Schiava in carcere (parte 2)
di
Kugher
genere
sadomaso
Arianna, come si chiamava prima del fatto che le ha sconvolto la vita, sin da subito si era trovata in difficoltà tra le mura che dividevano le celle da altre celle e la struttura carceraria dal resto del mondo, prima di venire proiettata in quel non mondo, dove le regole sono inverse, dove ciò che hai imparato non serve e se non impari nuovamente altre cose la vita diventa difficile.
La complessità sta proprio nel capire cosa occorre imparare, quali regole devono essere comprese ed applicate, quali le leggi non scritte da nessuna parte, tutte cose di un mondo del quale lei aveva ignorato l’esistenza, della cui struttura aveva pure ignorato l’esistenza, sapendo che dietro a quella cinta c’era il carcere ma senza nemmeno guardarlo quando
passava davanti, senza mai rivolgere un pensiero a quelli che stanno dentro.
La strada che quotidianamente percorreva per andare dall’ampia e luminosa casa del centro all’ufficio con marmi e dipinti ed il giovane segretario che, tutte le mattine, la aspettava col caffè, adesso era al di là di quelle mura.
Dopo la sua reclusione vedeva quel tratto asfaltato in modo diverso.
All’inizio con rimpianto e nostalgia, poi, col tempo che passava e le angherie che subiva, iniziò a vederlo con lo stesso distacco con il quale prima da quella strada osservava il carcere.
Quella striscia di asfalto era il suo vecchio mondo che ora non esisteva più, con le vecchie regole che aveva dimenticato perché inutili e senza averne apprese di nuove.
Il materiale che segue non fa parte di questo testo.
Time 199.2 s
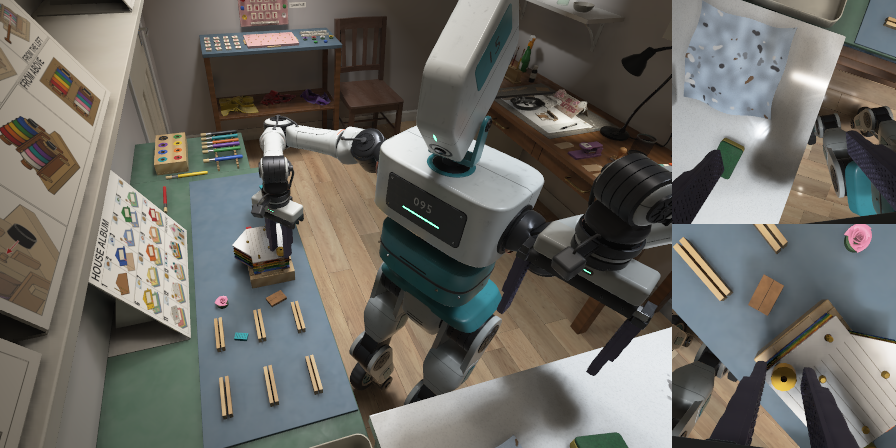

Non faceva più parte del mondo libero ma nemmeno si era integrata nel mondo dei reclusi.
Prima si sentiva forte delle amicizie potenti e pensava che nulla le sarebbe potuto accadere.
Adesso non aveva più amici e quelli potenti le erano nemici.
In carcere, al suo arrivo, era sconosciuta, ma in fretta circolò la voce su chi fosse stata “prima”.
La sua aria snob, con quell’accento francese che tanto era sensuale nei salotti della sua città e che adesso le era valso il suo nuovo nome, le rendeva difficile l’integrazione per la quale lei nulla fece.
La sua bellezza attirava e solleticava desideri sessuali in chi si era adeguata al sesso tra donne pur di provare nuovamente il piacere sotto la pelle, in quella parte del corpo che va dai brividi allo stomaco al sesso bagnato.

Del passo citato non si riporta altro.